Reviews
Foreword Magazine
Issue Month: September/October 2008
Category: Sociology
Review by: Katerie Prior
Anytime fuel prices rise, people start conserving. They purchase cars with better mileage, make their homes more energy efficient, or start recycling. These gestures, writes Hervé Kempf in his book, How the Rich are Destroying the Earth, are futile. The world is in trouble, he argues, and serious measures are needed to save it.
Kempf’s argument begins with a look at various environmental crises; global warming and climate change, threatened species, ecosystem destruction, and depletion of natural resources. These problems are intrinsically tied to social issues worldwide—poverty being the most damaging. Kempf opens a chapter with a grim description of life in Relleno Sanitaro, a section of Guatemala City that literally is a garbage dump. The village consists of more than 500 people too poor to live anywhere better. Everyday, they sacrifice their health to scrape together a livelihood from items in the rubbish.
The knowledge that there are thousands of villages like this around the world makes the details of the oligarchy of the hyper-rich a nauseating litany. As Kempf chronicles their exploits—CEOs earning more than fifty times their employees salaries, tycoons competing to build the longest yacht, Paris Hilton—Kempf demonstrates how the outsized consumption of the super-wealthy is causing a crisis for everyone.
There is hope, Kempf says, but not in the measures people think. Sustainable development is pointless. The technology that supposedly will save us won’t develop in time. To stop the inertia of destruction, society, particularly the hyper-rich, need to soberly rethink their lifestyles.

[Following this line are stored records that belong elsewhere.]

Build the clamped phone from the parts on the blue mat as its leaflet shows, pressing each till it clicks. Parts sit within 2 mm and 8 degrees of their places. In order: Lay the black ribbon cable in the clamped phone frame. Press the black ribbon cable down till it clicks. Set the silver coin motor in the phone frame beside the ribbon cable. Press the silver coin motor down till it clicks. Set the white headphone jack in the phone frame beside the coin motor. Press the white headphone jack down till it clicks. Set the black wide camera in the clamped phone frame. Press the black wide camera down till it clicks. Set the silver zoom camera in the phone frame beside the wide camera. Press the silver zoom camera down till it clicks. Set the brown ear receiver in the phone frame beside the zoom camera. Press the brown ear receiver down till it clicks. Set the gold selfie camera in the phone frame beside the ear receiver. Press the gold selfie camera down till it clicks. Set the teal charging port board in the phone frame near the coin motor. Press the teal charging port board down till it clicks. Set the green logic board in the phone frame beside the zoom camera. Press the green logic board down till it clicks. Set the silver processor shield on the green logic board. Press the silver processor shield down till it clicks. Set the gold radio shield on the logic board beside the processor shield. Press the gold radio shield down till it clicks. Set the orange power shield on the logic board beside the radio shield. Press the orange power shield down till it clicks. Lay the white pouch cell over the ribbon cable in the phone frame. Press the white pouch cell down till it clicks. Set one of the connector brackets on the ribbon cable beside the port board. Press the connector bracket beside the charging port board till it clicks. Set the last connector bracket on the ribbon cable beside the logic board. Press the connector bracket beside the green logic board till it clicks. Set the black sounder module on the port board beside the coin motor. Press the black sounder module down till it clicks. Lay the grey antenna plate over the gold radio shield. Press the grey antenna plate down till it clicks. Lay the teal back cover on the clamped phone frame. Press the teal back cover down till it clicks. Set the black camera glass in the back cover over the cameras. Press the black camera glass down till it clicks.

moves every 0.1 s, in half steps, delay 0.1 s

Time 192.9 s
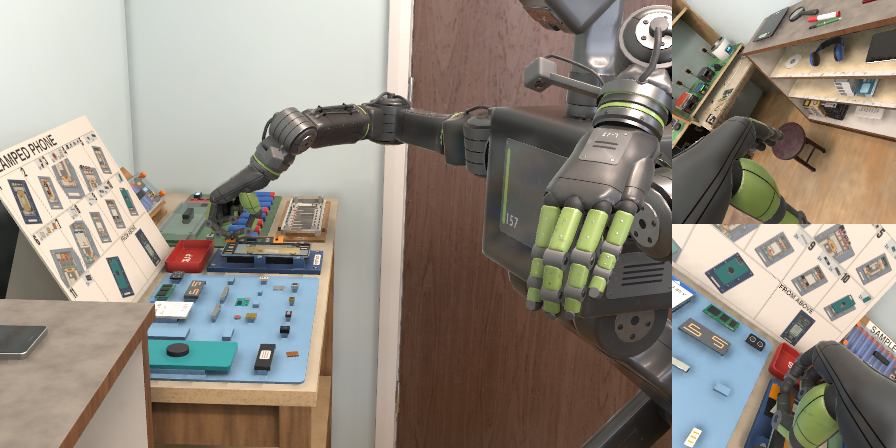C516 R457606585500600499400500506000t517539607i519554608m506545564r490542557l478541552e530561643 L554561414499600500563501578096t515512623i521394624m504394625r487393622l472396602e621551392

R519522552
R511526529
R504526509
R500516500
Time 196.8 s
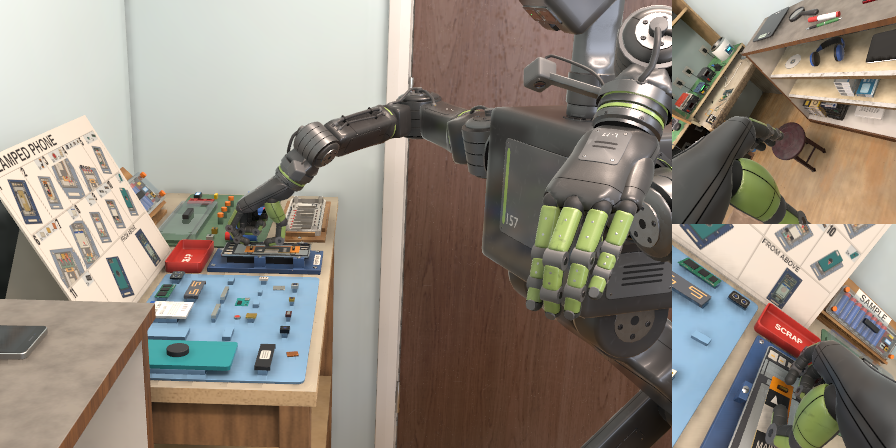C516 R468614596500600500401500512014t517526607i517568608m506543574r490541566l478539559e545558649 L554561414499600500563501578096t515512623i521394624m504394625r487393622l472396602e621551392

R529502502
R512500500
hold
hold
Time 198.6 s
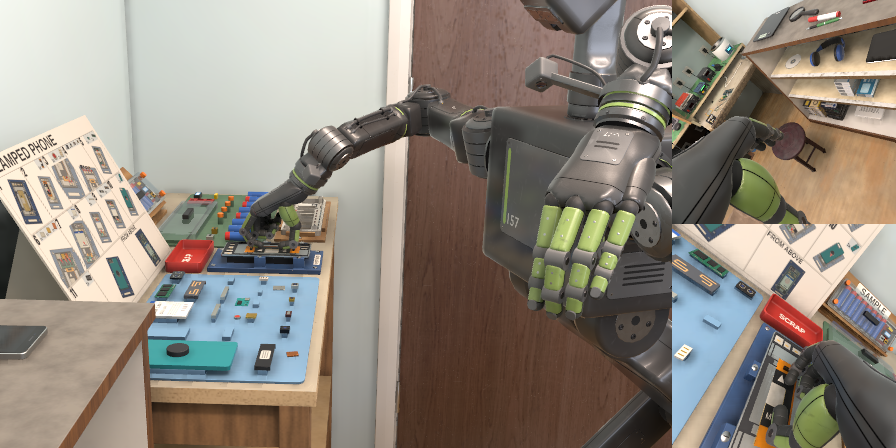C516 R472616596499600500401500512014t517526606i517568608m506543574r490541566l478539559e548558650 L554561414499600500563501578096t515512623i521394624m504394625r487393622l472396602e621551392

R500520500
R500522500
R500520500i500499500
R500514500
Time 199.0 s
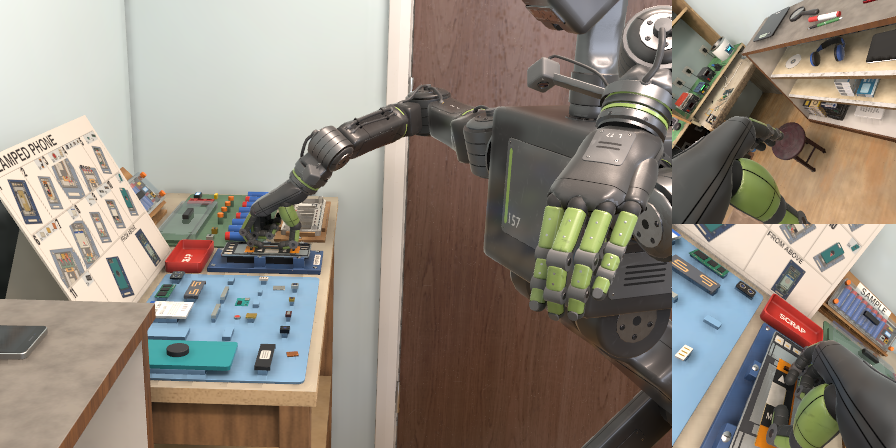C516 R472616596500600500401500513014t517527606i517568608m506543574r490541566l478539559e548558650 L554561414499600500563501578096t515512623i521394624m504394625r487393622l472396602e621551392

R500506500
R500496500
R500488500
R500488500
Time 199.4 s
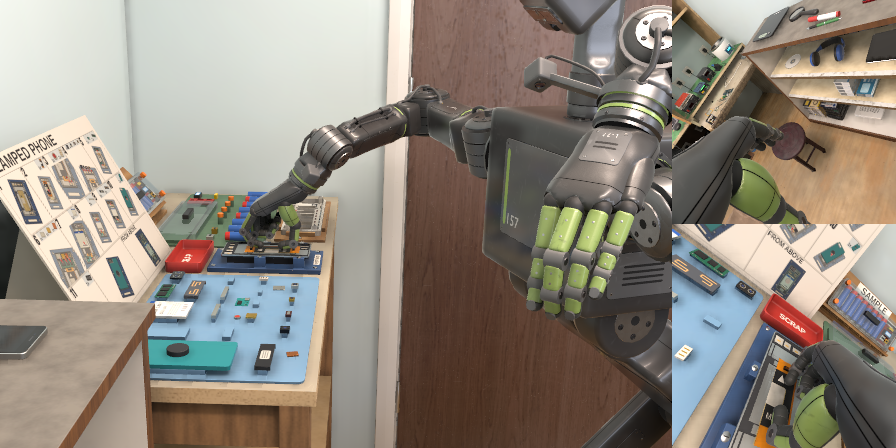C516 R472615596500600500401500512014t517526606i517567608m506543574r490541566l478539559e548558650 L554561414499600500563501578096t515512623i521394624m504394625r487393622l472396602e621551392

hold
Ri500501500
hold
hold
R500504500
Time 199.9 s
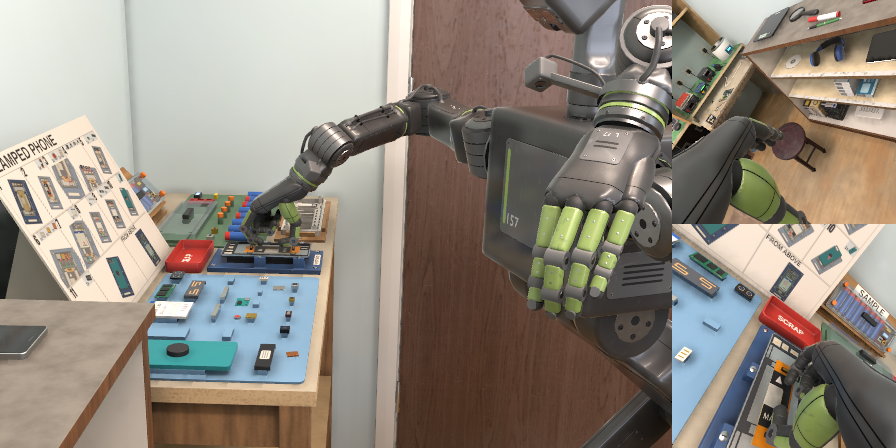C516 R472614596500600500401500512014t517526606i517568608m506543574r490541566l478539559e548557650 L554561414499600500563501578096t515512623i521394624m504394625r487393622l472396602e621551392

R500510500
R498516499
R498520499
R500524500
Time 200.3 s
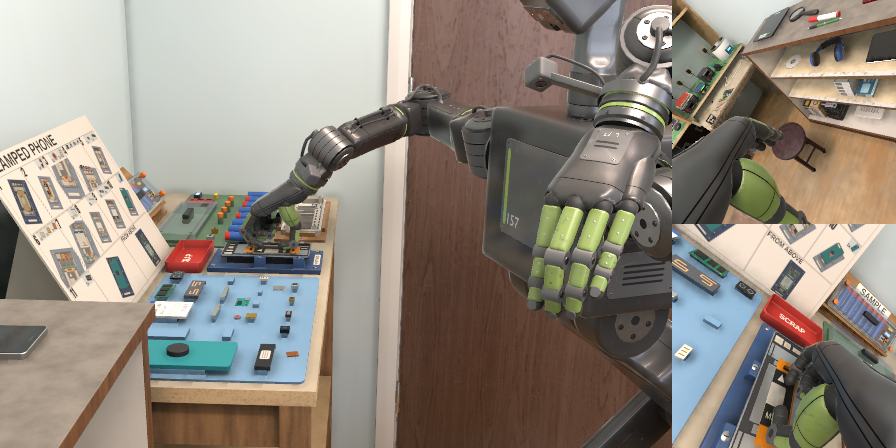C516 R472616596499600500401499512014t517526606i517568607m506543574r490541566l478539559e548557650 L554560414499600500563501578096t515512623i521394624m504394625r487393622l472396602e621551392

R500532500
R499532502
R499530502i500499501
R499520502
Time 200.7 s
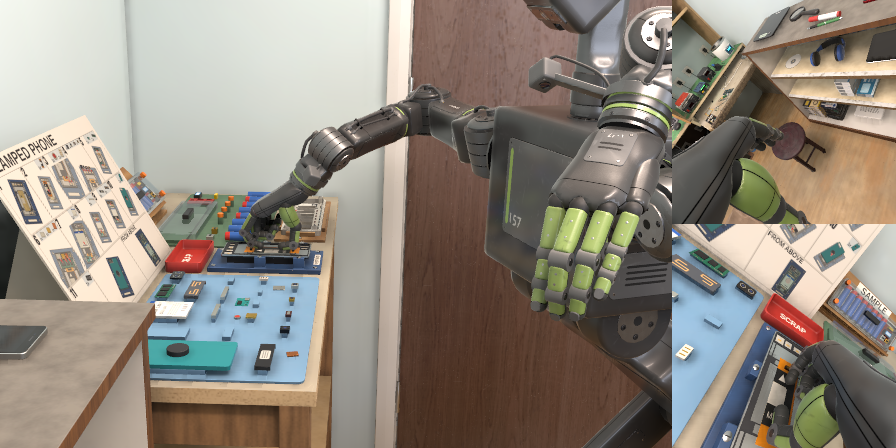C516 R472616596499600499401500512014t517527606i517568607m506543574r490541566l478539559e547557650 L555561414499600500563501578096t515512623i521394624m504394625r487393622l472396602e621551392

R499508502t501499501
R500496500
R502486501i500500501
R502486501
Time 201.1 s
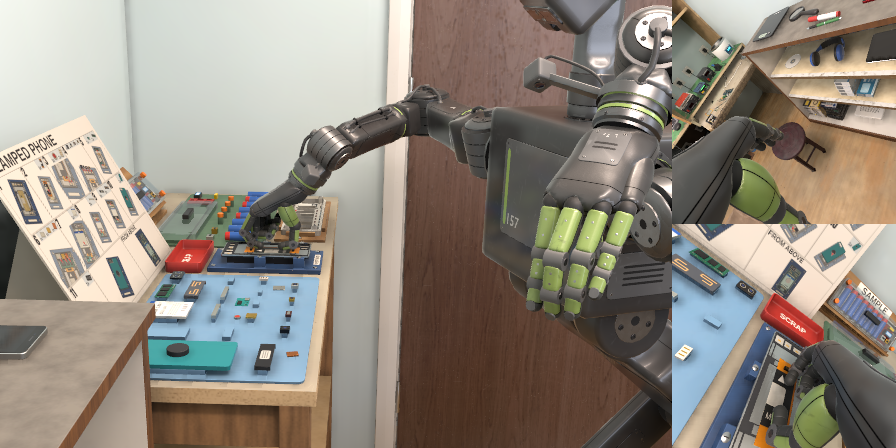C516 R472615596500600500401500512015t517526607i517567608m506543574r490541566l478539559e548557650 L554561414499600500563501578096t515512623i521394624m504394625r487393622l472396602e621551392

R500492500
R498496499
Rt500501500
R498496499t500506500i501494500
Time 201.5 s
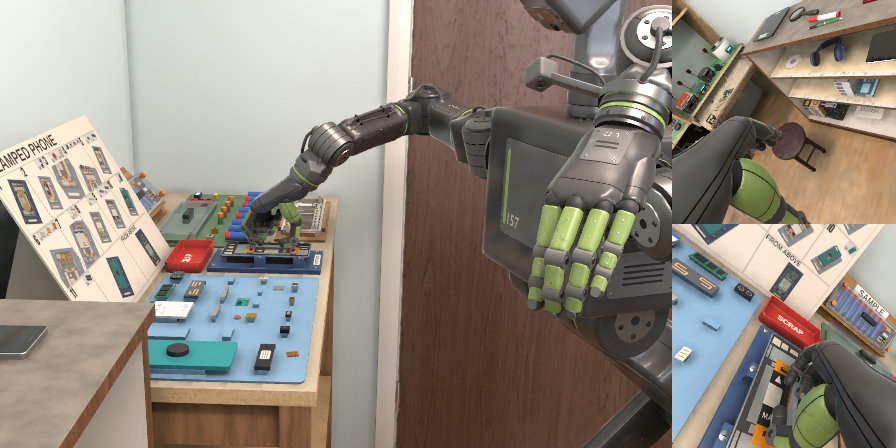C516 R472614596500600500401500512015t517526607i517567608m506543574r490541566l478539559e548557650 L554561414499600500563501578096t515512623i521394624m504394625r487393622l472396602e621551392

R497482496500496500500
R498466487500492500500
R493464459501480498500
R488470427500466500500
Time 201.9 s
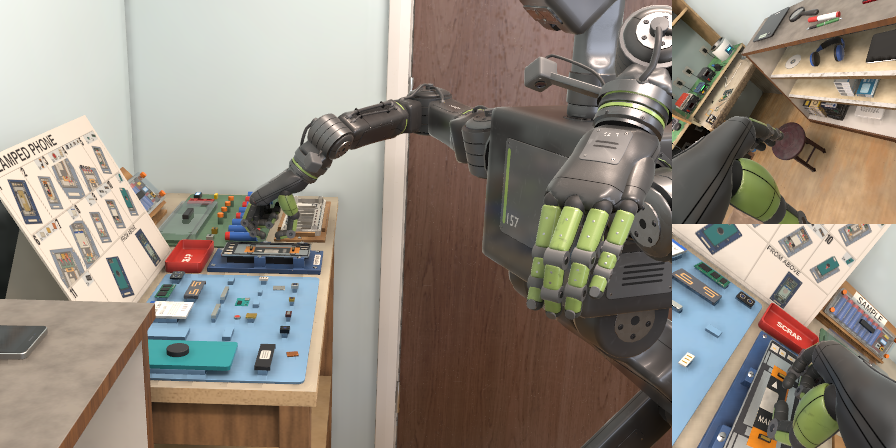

Kempf, the environmental editor at Le Monde, France’s major newspaper, makes a common sense argument for anyone with a minimum knowledge of environmental issues. The book, first published in France, was an international bestseller. This English edition, skillfully translated by Thatcher, is sure to become a resource for policymakers and pundits. (September)
Publishers Weekly
Web Exclusive Reviews: Week of 9/15/2008
In this frequently iconoclastic, and surprisingly humorous book, Kempf, environmental editor of Le Monde, puts together familiar themes—ecological crisis, the widening gap between rich and poor, and the threat anti-terrorism poses to democracy—to point out the elephant in the room: the fact that the income and conspicuous consumption of the “hyper-rich” need to be reduced so the world’s poorest can receive justice and the middle classes will “consume less; the planet will be better off; and, we’ll be less frustrated by what we don’t have.” Kempf references Thorstein Veblen’s Theory of the Leisure Class, arguing that Veblen’s theories—once made obsolete by the narrowing of incomes in the twentieth-century—are relevant again due to the rise of a new international aristocracy. He may infuriate right-leaning American readers allergic to discussions of class warfare, but he’s equally hard on the “wobbly” left, “pickled in the idea of progress as it was conceived in the nineteenth century.” Although the book’s message is deeply disturbing, its uniquely French style of lighthearted, even optimistic seriousness makes it a refreshing and entertaining read. (Sept.)